José Veiga, known as José J. Veiga (February 2, 1915 – September 19, 1999), was a Brazilian writer. His writings are often classified within the magical realism genre, although he denied the label; his books deal with social and political criticism, with lyrical overtones.

== Biography ==
Veiga was born in 1915 at Fazenda Morro Grande, a farm near Corumbá de Goiás. At age 20, he established himself in Rio de Janeiro where, among other jobs, worked as locutor of the currently defunct Rádio Guanabara. In 1941 he graduated in Law at Faculdade Nacional de Direito. From 1945 until 1949 Veiga lived in London, as commentator and translator for the Portuguese broadcasts of BBC World Service. Returning to Brazil, he worked as journalist in the newspapers O Globo and Tribuna da Imprensa. He was also translator and editor of the Brazilian edition of Reader's Digest and coordinated the publishing department of the Getúlio Vargas Foundation.

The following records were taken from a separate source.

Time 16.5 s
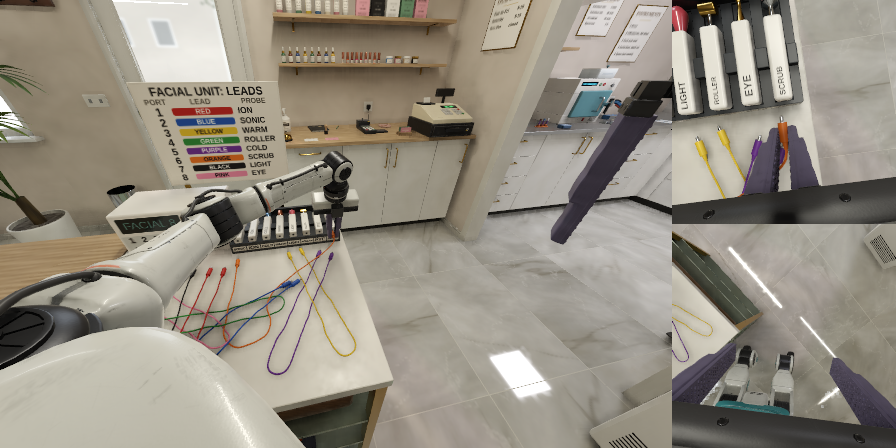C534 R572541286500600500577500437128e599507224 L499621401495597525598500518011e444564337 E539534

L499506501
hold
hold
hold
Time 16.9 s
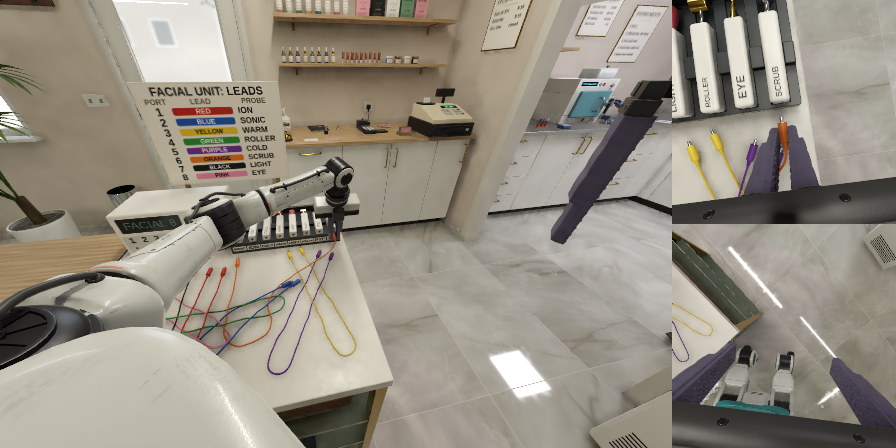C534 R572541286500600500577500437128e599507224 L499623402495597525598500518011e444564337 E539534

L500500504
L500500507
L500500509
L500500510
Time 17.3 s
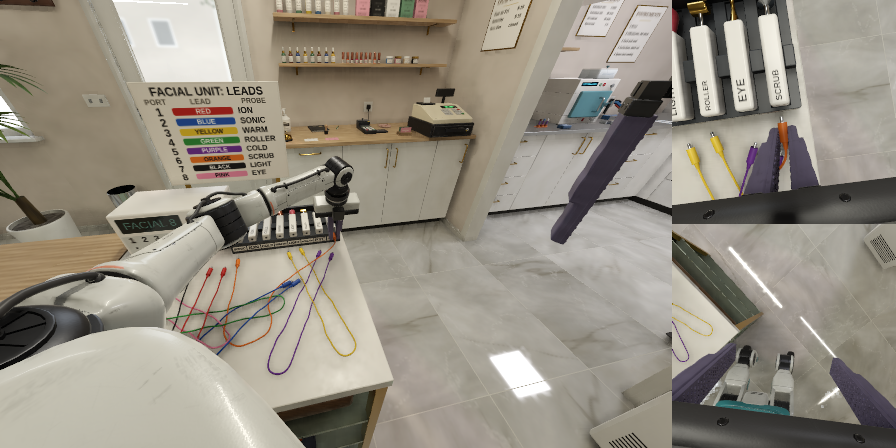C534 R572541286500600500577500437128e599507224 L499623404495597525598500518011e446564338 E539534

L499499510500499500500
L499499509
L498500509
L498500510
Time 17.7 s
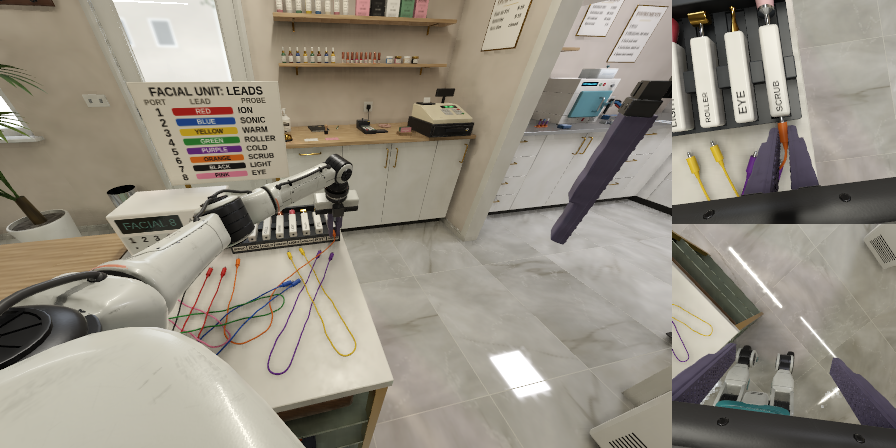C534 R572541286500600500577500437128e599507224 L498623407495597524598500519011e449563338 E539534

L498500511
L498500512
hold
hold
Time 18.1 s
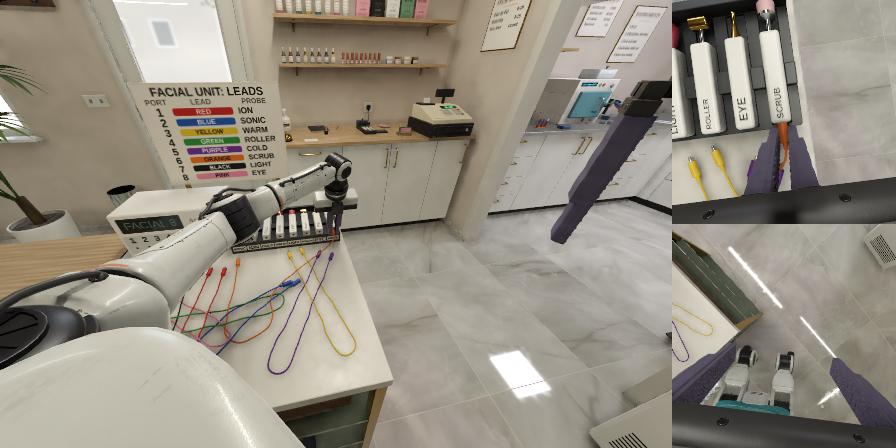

Veiga affirmed to have chosen his literary name thanks to the help of João Guimarães Rosa who suggested it to him to add a "J", from "Jacinto", Veiga's mother surname, shortly before the publication in 1959 of Os cavalinhos of Platiplanto, his first book edited. The same year, the book won the Fábio Prado Award.

His works have been published in the United States, England, Mexico, Spain, Denmark, Sweden, Norway and Portugal. In 1997, he won the Machado of Assis Prize for lifetime achievement, awarded by the Brazilian Academy of Letters.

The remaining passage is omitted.